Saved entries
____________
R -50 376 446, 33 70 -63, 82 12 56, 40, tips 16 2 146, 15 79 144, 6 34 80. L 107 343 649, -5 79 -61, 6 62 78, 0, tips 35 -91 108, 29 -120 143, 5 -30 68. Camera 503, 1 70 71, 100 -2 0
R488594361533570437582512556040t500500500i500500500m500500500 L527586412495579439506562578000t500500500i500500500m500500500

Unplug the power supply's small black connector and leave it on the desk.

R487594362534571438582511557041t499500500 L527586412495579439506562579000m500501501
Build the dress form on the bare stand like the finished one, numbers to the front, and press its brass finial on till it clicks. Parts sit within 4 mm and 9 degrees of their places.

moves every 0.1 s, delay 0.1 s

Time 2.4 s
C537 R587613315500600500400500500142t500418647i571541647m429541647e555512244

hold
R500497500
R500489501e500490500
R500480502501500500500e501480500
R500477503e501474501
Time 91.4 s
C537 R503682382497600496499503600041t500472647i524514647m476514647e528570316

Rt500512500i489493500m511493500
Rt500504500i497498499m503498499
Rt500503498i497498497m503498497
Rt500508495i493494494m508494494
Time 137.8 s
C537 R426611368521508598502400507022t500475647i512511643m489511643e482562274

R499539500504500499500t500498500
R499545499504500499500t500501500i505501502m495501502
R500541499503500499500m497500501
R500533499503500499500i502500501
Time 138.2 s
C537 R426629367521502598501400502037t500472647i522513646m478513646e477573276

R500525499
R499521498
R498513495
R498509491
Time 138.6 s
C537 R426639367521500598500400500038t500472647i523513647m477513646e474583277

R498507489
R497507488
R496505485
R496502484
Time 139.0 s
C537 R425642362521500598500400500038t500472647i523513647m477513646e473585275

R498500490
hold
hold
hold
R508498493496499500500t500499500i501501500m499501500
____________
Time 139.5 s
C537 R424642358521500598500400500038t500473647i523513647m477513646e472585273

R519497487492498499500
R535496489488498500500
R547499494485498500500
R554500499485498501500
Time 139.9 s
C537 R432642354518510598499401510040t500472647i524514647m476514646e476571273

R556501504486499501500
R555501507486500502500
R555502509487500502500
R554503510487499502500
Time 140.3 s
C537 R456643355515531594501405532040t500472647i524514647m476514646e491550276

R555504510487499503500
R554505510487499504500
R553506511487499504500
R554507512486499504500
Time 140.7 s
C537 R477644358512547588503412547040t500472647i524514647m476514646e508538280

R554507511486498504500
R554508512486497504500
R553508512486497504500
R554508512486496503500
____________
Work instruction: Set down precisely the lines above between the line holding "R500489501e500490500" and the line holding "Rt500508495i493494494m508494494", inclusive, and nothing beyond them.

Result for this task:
R500489501e500490500
R500480502501500500500e501480500
R500477503e501474501
Time 91.4 s
C537 R503682382497600496499503600041t500472647i524514647m476514647e528570316

Rt500512500i489493500m511493500
Rt500504500i497498499m503498499
Rt500503498i497498497m503498497
Rt500508495i493494494m508494494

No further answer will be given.